On the other hand, someone with a dominant social or sexual instinct may be living hand to mouth, but be blissfully happy doing so. What's instinctually foreign to them is learning to manage money prudently and take care of themselves financially.

As Jonathan Clements recently wrote in his HumbleDollar blog , "Why is change so difficult? Improving behavior is toughest when it means bucking our hardwired instincts. Intellectually, we may know we should exercise more, lose weight and save more—and yet our instincts keep telling us to stay on the couch, eat Cheez Doodles and shop online." That’s why more financial education or discipline isn’t enough to motivate most Americans toward finding financial wellness.

For those who don't have self-preservation as the dominant instinct, the enormity of learning to practice more self-preserving financial habits can feel depressing and hopeless. Yet it is certainly possible. It just isn’t going to be easy.

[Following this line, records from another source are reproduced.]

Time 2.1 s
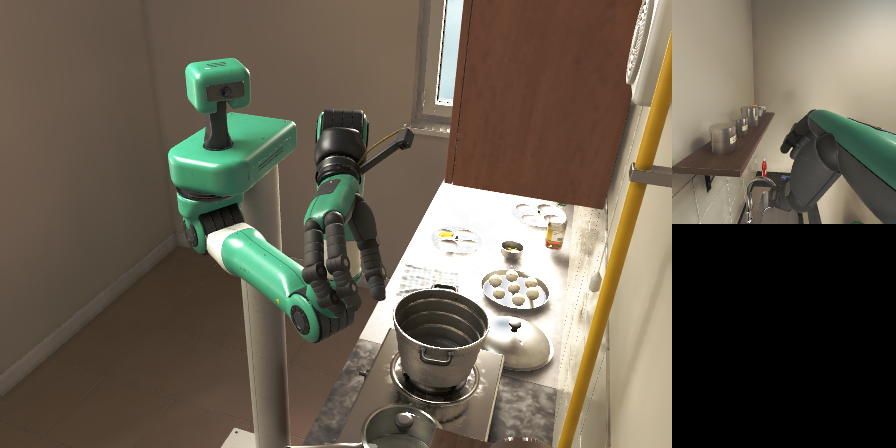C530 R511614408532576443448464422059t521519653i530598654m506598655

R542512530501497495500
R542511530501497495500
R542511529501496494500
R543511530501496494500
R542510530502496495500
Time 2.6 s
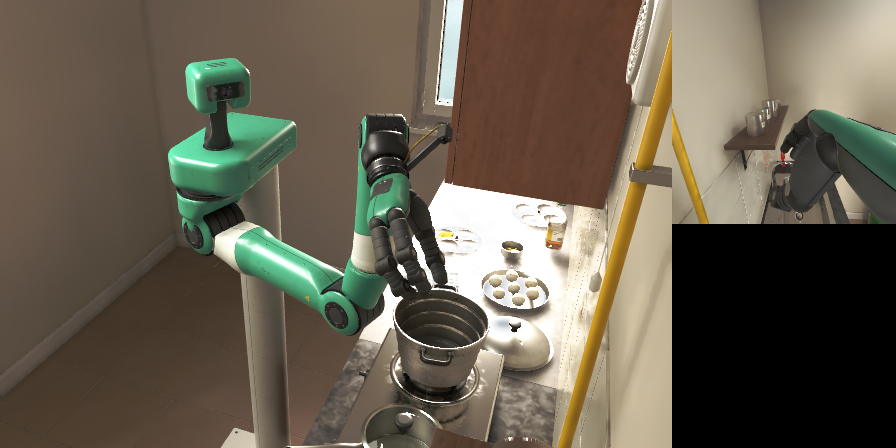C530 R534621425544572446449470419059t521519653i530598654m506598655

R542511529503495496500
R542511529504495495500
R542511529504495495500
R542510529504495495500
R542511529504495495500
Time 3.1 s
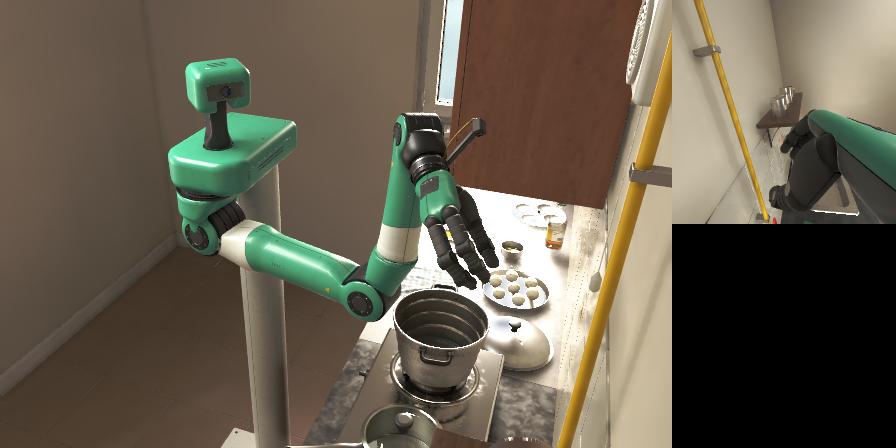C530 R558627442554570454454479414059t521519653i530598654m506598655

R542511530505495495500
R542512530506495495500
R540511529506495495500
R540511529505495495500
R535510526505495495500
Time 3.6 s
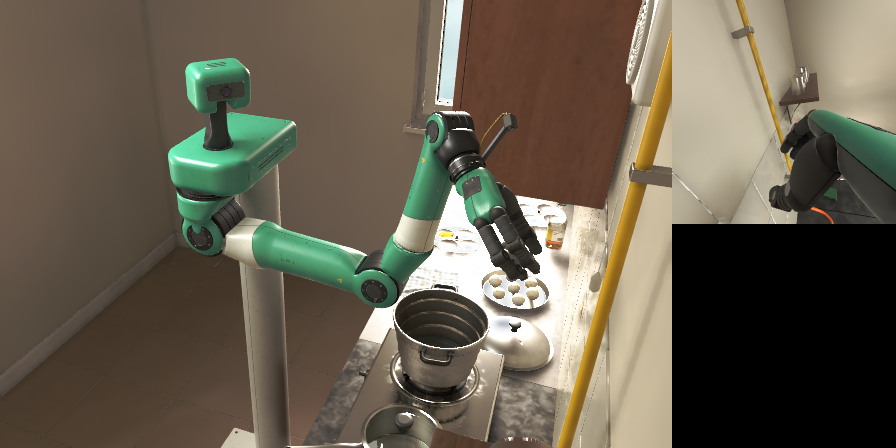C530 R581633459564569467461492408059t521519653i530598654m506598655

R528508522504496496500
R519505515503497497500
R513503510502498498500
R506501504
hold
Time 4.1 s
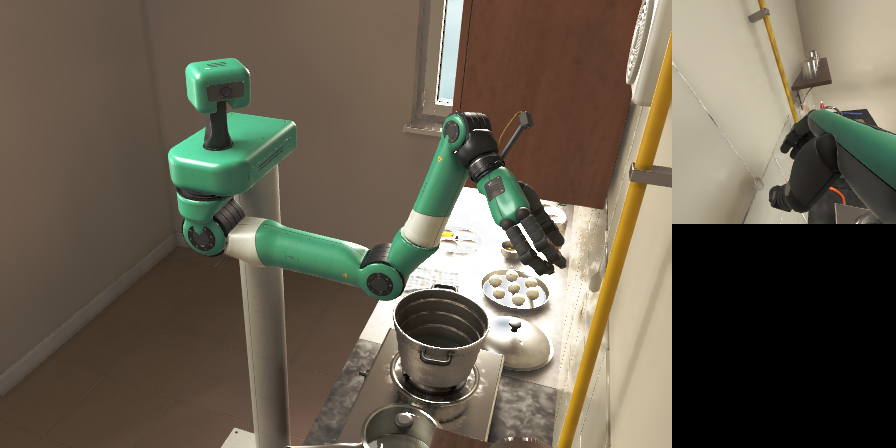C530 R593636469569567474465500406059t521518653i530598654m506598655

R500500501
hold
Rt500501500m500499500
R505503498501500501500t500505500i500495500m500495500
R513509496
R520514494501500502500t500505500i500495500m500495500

One approach that may be helpful is to get assistance and support from others. Clements says he has come to believe the best thing to do is tell friends about your financial goals like saving money for a down payment on a home, paying off a debt, or increasing your retirement plan contributions. This can help motivate you to commit to following through.

Announcing an intention to friends with the hope that the shame of not following through will motivate you to create a new behavior may work for a few. Yet for most, it probably won't help to change a hard-wired instinct. A better idea could be finding and reporting regularly to an accountability partner who would kindly, without scolding or shaming, help motivate you to establish a habit. Even better may be engaging a financial therapist to help you with the hard work of cultivating new instinctual behaviors.